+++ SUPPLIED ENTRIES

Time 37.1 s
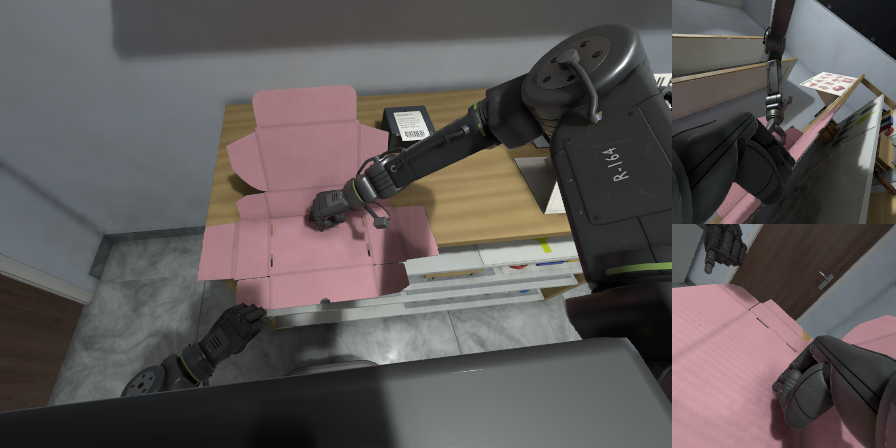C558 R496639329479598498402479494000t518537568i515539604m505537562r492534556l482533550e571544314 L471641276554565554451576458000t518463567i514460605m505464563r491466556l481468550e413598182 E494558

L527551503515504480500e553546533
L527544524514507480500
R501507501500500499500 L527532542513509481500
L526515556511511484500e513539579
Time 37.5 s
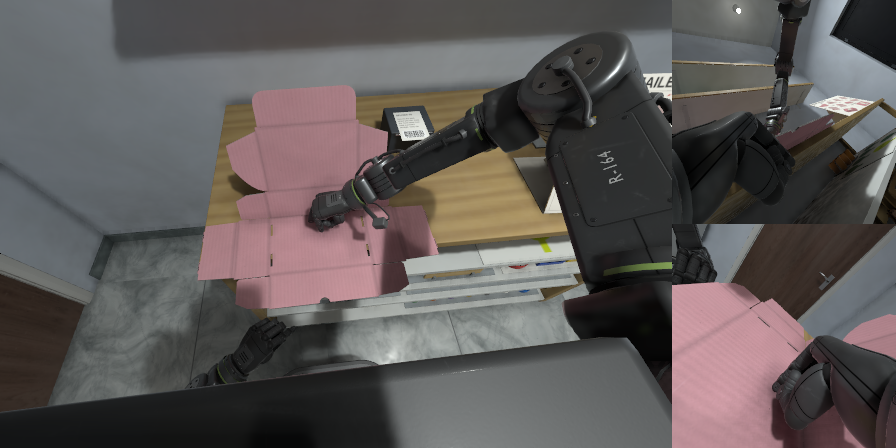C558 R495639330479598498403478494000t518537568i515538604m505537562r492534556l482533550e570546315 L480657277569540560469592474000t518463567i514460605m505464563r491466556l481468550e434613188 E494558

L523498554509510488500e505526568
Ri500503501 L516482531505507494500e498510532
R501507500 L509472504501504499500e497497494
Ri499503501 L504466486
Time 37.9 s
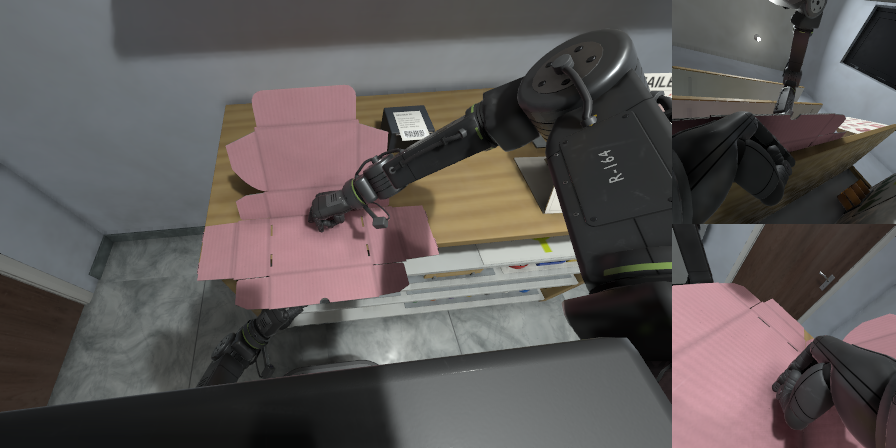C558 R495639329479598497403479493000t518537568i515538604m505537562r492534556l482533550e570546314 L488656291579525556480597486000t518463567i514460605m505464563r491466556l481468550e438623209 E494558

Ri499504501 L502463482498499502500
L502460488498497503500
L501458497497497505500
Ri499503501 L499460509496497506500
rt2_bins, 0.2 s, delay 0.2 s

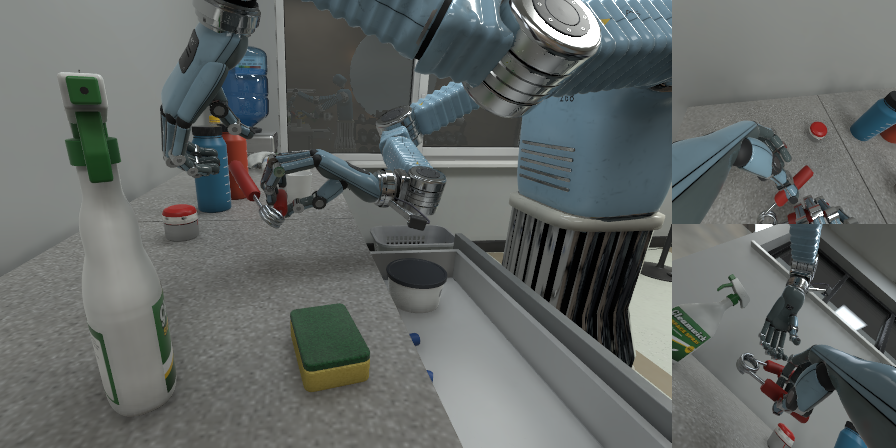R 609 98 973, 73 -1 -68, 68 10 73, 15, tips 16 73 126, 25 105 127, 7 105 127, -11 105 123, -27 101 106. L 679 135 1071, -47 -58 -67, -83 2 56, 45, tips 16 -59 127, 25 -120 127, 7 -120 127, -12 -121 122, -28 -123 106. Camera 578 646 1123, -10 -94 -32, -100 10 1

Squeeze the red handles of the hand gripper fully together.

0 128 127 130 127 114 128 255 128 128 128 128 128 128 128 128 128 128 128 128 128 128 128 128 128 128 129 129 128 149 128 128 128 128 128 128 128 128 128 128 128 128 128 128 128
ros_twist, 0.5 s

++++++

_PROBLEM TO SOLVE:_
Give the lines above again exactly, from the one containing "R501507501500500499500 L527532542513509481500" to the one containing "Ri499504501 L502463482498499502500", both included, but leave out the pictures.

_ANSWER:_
R501507501500500499500 L527532542513509481500
L526515556511511484500e513539579
Time 37.5 s
C558 R495639330479598498403478494000t518537568i515538604m505537562r492534556l482533550e570546315 L480657277569540560469592474000t518463567i514460605m505464563r491466556l481468550e434613188 E494558

L523498554509510488500e505526568
Ri500503501 L516482531505507494500e498510532
R501507500 L509472504501504499500e497497494
Ri499503501 L504466486
Time 37.9 s
C558 R495639329479598497403479493000t518537568i515538604m505537562r492534556l482533550e570546314 L488656291579525556480597486000t518463567i514460605m505464563r491466556l481468550e438623209 E494558

Ri499504501 L502463482498499502500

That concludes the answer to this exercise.